The research team envisions extending the framework to other high-complexity systems such as enzymatic catalysis, redox-active cofactors and multi-metal active sites. Eventually, they argue, quantum-enhanced simulations will become routine tools in computational chemistry, not by replacing classical models wholesale, but by elevating them where it matters most.

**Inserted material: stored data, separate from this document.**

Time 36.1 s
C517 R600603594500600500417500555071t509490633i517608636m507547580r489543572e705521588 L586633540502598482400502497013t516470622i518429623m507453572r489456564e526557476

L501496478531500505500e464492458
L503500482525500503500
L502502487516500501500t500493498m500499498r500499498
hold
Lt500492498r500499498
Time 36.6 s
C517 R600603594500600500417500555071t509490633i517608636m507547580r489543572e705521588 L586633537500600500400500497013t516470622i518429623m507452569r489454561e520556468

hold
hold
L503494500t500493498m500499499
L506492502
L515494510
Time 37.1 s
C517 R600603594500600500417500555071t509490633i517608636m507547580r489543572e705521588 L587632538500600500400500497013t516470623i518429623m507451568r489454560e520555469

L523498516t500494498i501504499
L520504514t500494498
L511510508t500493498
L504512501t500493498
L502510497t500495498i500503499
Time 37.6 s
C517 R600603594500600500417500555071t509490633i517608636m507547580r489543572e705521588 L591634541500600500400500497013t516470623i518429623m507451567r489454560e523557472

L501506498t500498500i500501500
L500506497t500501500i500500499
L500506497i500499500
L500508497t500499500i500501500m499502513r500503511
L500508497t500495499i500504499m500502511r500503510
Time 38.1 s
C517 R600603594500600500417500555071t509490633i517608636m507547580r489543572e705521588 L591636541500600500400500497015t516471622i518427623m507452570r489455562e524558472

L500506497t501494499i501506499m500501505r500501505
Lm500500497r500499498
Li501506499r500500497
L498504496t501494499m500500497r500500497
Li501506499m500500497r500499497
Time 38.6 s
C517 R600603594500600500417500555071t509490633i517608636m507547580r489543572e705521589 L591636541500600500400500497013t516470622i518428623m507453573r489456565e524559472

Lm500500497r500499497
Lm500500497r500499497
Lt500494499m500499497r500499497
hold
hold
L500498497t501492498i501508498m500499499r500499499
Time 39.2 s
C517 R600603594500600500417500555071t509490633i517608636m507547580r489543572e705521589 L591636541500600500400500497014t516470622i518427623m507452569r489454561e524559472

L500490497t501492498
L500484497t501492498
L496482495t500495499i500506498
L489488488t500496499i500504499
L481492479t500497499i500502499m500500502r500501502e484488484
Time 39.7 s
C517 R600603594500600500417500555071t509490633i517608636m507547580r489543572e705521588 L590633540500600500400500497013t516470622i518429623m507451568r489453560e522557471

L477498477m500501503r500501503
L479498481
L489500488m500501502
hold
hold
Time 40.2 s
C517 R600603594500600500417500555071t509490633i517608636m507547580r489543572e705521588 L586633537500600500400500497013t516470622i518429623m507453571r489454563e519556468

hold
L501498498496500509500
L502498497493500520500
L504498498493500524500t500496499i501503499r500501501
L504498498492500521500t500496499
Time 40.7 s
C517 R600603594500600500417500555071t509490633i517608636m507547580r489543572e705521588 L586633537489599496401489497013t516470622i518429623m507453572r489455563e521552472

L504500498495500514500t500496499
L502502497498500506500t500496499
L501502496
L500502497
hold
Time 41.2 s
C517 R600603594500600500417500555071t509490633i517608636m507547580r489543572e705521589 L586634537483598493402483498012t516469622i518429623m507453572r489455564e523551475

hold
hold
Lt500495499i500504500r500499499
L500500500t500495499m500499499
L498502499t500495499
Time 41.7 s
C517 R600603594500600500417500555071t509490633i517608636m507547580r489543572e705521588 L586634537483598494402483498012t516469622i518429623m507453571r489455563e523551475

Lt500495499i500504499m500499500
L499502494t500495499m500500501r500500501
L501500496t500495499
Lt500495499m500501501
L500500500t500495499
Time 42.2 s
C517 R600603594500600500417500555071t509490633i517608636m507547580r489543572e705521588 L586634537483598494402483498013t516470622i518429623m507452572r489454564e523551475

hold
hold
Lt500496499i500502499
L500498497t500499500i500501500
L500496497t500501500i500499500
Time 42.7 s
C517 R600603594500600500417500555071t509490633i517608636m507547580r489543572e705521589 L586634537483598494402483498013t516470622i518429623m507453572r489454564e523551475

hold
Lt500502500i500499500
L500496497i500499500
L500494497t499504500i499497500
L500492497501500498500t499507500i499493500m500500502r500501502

The study brought together researchers from institutions across Denmark, Switzerland, the Netherlands and the United States. From Denmark, contributors represented multiple departments at the University of Copenhagen, including the Department of Mathematical Sciences, the Department of Chemistry and Nano-Science Center, the Niels Bohr Institute, the Department of Biology’s Linderstrøm-Lang Centre for Protein Science, the Department of Computer Science, and the Department of Public Health, all affiliated with the Quantum for Life Centre and the NNF Quantum Computing Programme. In Switzerland, scientists from ETH Zurich’s Department of Chemistry and Applied Biosciences played a central role. The Netherlands was represented by QuSoft at the Centrum voor Wiskunde en Informatica in Amsterdam. U.S.-based collaborators came from the Massachusetts Institute of Technology, including its Department of Chemistry and the Center for Theoretical Physics.
For more technical details, please read the paper published on arXiv. It’s important to note that while pre-print servers give researchers a chance to quickly receive feedback on their studies, pre-prints are not considered officially peer-reviewed, a critical step in the scientific method.